В детсад я ходила очень редко: постоянно болела ОРВИ. Родители днем были на работе. Сестры учились в разные смены, я оставалась с ними. Был период, когда одной уже надо было уходить в школу, а другая еще не пришла после уроков. Около часа я была одна дома, стояла на окне и ждала. Помню, как страшно было повернуться и посмотреть на дверь комнаты. Что-то темное, подвижное, бесформенное могло меня там ждать, могло появиться там, как только я оглянусь. Пока я не смотрю на дверь и не думаю о нем, его не существует. Я не отводила глаз от дороги во дворе и старалась переключить внимание.
Я часто играла с сестрой Полей в куклы. Она сделала из картонной коробки для меня театр и показывала представления; она читала мне сказки и следила за мной во дворе; я рисовала рядом, когда она делала уроки; рисовала в ее тетрадях, когда ее не было дома; я приходила к ней спать, когда не хотелось одной. Но иногда мы ссорились. Когда Поля на меня обижалась или вредничала, я грозила рассказать все маме. Она предлагала поиграть со мной в обмен на молчание. Соглашаясь, я знала, что расскажу. Я хитрила.
Поля хорошо относилась к моему отцу, она старалась заслужить его любовь. Пьяный, вечером он давал ей деньги, а наутро просил дать ему эти деньги в долг.
Старшая Алина была с гордым и независимым характером. Она с ранних лет спорила и шла наперекор мнению родителей. Мама и Алина часто ругались. Я мучила нашу кошку Мурку; один раз отрезала ножницами Мурке усы; таскала ее за хвост и за ноги; гладила против шерсти и крепко обнимала. Алина, защищая кошку, била меня. Отец ругал ее за это. Однажды он ее ударил. После этого мама окончательно решила развестись с ним. Отец потребовал разделить четырехкомнатную квартиру пополам. Она согласилась, лишь бы разъехаться.
Это случилось в 1991 году. Развал СССР – танки больше не нужны – завод закрыли. Мои родители развелись, разъехались и остались без работы одновременно.

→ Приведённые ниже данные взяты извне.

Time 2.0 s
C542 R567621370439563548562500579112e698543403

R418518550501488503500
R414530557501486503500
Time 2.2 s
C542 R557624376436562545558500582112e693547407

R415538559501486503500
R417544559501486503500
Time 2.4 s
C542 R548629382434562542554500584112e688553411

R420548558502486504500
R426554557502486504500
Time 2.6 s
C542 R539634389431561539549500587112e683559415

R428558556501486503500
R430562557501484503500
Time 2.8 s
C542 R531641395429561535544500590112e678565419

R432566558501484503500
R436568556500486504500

Оба начали сильно пить. Бабка приносила нам продукты. Старшая сестра поступила в кулинарный техникум, затем работала где-то в общепите и приносила домой масло, муку. Мы пекли лепёшки.
Было тяжелое время. Мама находила работу то сторожем в детском саду, то уборщицей в школе. Но работала она недолго – уходила в запой дней на 10, пропадала из дома, прогуливала работу, ее увольняли.

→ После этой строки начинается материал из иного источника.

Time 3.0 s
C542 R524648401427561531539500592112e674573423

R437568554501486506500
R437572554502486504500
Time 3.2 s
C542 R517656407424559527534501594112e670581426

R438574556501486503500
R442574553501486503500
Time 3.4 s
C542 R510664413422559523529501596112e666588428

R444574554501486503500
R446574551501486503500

Отец первое время надеялся найти работу директором магазина или начальником на производстве, но не мог. Пережив разочарование, он устроился плотником на фабрику мебели. Изредка я приходила к нему на работу. Однажды он захотел выпилить для меня кубики из бруса. Он был выпивший, что-то пошло не так, и он отрубил себе фалангу пальца. Он запаниковал и попросил меня срочно уходить. Было страшно за него. После этого его уволили. Когда мама не пила и дома было что кушать, я, как Красная Шапочка, несла папе литровую банку горячего супа, заботливо обернутую в полотенце. Идти было минут 20. Я успевала принести суп теплым. Папа играл со мной в шашки и обещал научить играть в шахматы. Когда-то он был призером турнира по шахматам. А теперь с соседом ездил на городскую свалку и искал там продукты, выброшенные магазинами. Помню почерневшие бананы. Он сказал мне, что иногда магазины выбрасывают непрезентабельные товары, у которых плохой внешний вид, но они не испорчены. Потом ему дали пенсию по инвалидности.
Летом я гуляла во дворе. Играла с детьми. Мне запомнилась одна девочка, старше меня на несколько лет. Ее отец работал в милиции. Она производила необычное впечатление благополучного ребенка. Это манило к ней. Было очень любопытно, как она живёт. Она играла с нами в игру, командовала нами, мы выполняли ее задания. Поначалу это было весело. Но потом двум другим девочкам стало скучно. А у меня возникло чувство личной преданности, как у солдата на войне. Мне было обидно, что те девочки не хотели дальше играть. А она хвалила меня за то, что я самая послушная. Это приятное чувство, когда у тебя есть человек, которому ты предан.
Началась школа. Лет с шести я умела читать, писать, складывать и вычитать столбиком. В первом классе учительнице быстро надоело, что я тяну руку на все ее вопросы. Она сказала, что знает, что я все знаю. Она попросила меня не тянуть руку. А если я хочу в туалет, то самой вставать и выходить. Это было неприятно. Знать ответ и молчать. Было скучно сидеть на уроке и ничего не делать. Я наблюдала, как другие тянут руки и отвечают часто неправильно или не могут ответить, когда их спрашивают. Это вызывало во мне чувство моей исключительности, обособленности.